LazyGrids ndgrid

This page explains the ndgrid method(s) in the Julia package LazyGrids.

This page comes from a single Julia file: 1-ndgrid.jl.

You can access the source code for such Julia documentation using the 'Edit on GitHub' link in the top right. You can view the corresponding notebook in nbviewer here: 1-ndgrid.ipynb, or open it in binder here: 1-ndgrid.ipynb.

Setup

Packages needed here.

using LazyGrids: ndgrid, ndgrid_array
using LazyGrids: btime, @timeo # not exported; just for timing tests here
using BenchmarkTools: @benchmark
using InteractiveUtils: versioninfo

Overview

We begin with simple illustrations.

The Julia method ndgrid_array in this package is comparable to Matlab's ndgrid function. It is given a long name here to discourage its use, because the lazy ndgrid version is preferable.

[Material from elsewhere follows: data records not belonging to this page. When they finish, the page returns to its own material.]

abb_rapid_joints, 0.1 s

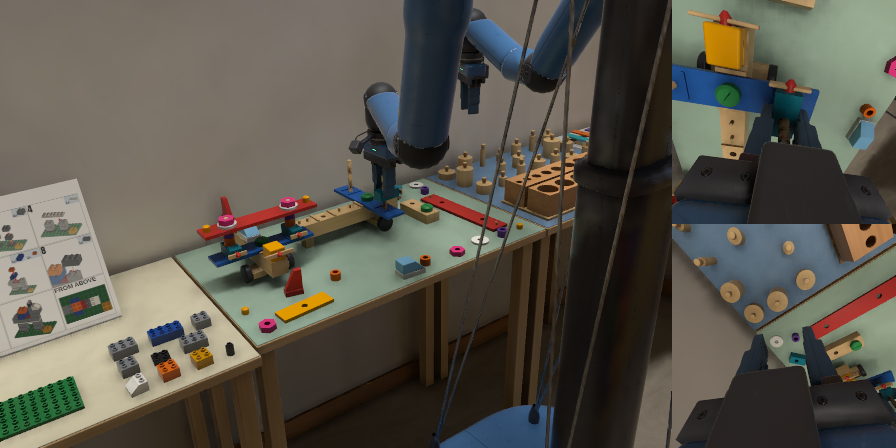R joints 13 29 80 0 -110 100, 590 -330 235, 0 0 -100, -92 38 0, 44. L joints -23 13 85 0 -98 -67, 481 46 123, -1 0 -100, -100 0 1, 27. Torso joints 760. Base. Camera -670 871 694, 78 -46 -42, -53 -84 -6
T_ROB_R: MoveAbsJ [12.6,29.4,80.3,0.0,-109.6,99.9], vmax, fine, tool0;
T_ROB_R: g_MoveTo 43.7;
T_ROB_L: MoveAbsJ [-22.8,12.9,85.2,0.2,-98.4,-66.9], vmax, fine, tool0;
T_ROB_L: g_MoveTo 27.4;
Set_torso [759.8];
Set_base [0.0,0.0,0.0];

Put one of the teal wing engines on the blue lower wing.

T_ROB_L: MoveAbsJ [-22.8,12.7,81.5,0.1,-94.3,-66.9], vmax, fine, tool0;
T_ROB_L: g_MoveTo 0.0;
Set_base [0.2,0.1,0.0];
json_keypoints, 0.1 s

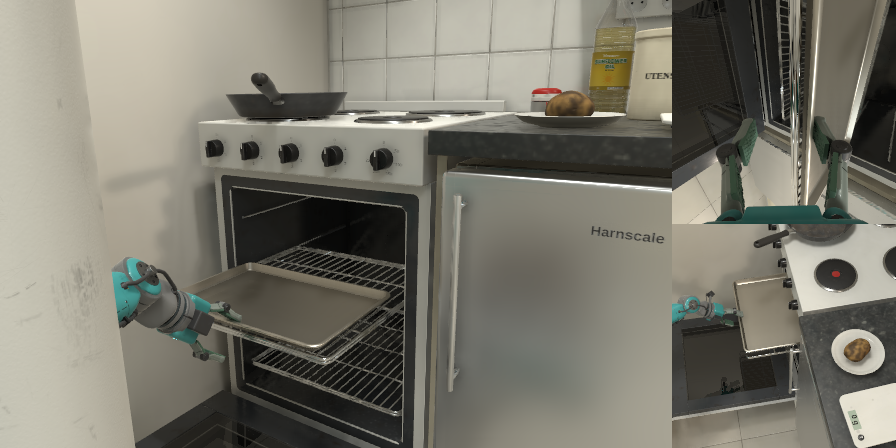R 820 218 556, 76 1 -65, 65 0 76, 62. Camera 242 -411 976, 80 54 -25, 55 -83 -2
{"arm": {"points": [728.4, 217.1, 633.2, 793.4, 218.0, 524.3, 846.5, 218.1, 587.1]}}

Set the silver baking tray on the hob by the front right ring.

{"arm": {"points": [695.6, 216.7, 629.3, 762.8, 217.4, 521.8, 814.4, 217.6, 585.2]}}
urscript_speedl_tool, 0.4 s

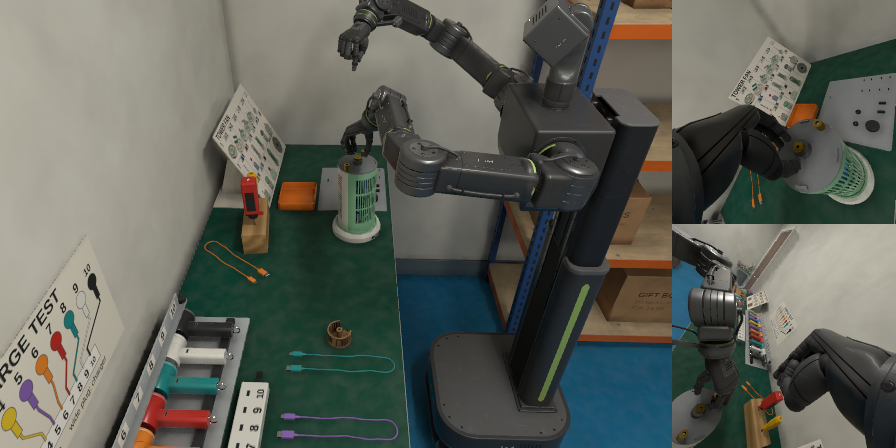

The package provides ndgrid_array mainly for testing and timing comparisons.

(xa, ya) = ndgrid_array(1.0:3.0, 1:2)
([1.0 1.0; 2.0 2.0; 3.0 3.0], [1 2; 1 2; 1 2])
xa
3×2 Matrix{Float64}:
 1.0  1.0
 2.0  2.0
 3.0  3.0
ya
3×2 Matrix{Int64}:
 1  2
 1  2
 1  2

This package provides a "lazy" version of ndgrid that appears to the user to be the same, but under the hood it is not storing huge arrays.

(xl, yl) = ndgrid(1.0:3.0, 1:2)
([1.0 1.0; 2.0 2.0; 3.0 3.0], [1 2; 1 2; 1 2])
xl
3×2 LazyGrids.GridSL{Float64, 1, 2, Base.TwicePrecision{Float64}, Base.TwicePrecision{Float64}}:
 1.0  1.0
 2.0  2.0
 3.0  3.0
yl
3×2 LazyGrids.GridUR{Int64, 2, 2}:
 1  2
 1  2
 1  2

The following example illustrates the memory savings (thanks to Julia's powerful AbstractArray type):

(xl, yl) = ndgrid(1:100, 1:200)
(xa, ya) = ndgrid_array(1:100, 1:200)
sizeof(xl), sizeof(xa)
(24, 160000)

One can do everything with a lazy array that one would expect from a "normal" array, e.g., multiplication and summation:

sum(xl * xl'), sum(xa * xa')
(5100500000, 5100500000)

Using lazy ndgrid

Many applications with multiple variables involve evaluating functions over a grid of values.

As a simple example (for illustration), one can numerically approximate the area of the unit circle by sampling that circle over a grid of x,y values, corresponding to numerical evaluation of the double integral $∫ ∫ 1_{\{x^2 + y^2 < 1\}} \, dx \, dy$. There are many ways to implement this approximation in Julia, given a vector of x and y samples.

Δ = 1/2^10
x = range(-1, stop=1, step=Δ)
y = copy(x)

@inline circle(x::Real, y::Real) = abs2(x) + abs2(y) < 1
@inline circle(xy::NTuple{2}) = circle(xy...)
circle (generic function with 2 methods)

The documentation below has many timing comparisons. The times in the Julia comments are on a 2017 iMac with Julia 1.6.1; the times printed out are whatever server GitHub actions uses. Using a trick to capture output, let's find out:

io = IOBuffer()
versioninfo(io)
split(String(take!(io)), '\n')
12-element Vector{SubString{String}}:
 "Julia Version 1.10.3"
 "Commit 0b4590a5507 (2024-04-30 10:59 UTC)"
 "Build Info:"
 "  Official https://julialang.org/ release"
 "Platform Info:"
 "  OS: Linux (x86_64-linux-gnu)"
 "  CPU: 4 × AMD EPYC 7763 64-Core Processor"
 "  WORD_SIZE: 64"
 "  LIBM: libopenlibm"
 "  LLVM: libLLVM-15.0.7 (ORCJIT, znver3)"
 "Threads: 1 default, 0 interactive, 1 GC (on 4 virtual cores)"
 ""

A basic double loop is the C/Fortran way. It uses minimal memory (only 48 bytes) but is somewhat slow.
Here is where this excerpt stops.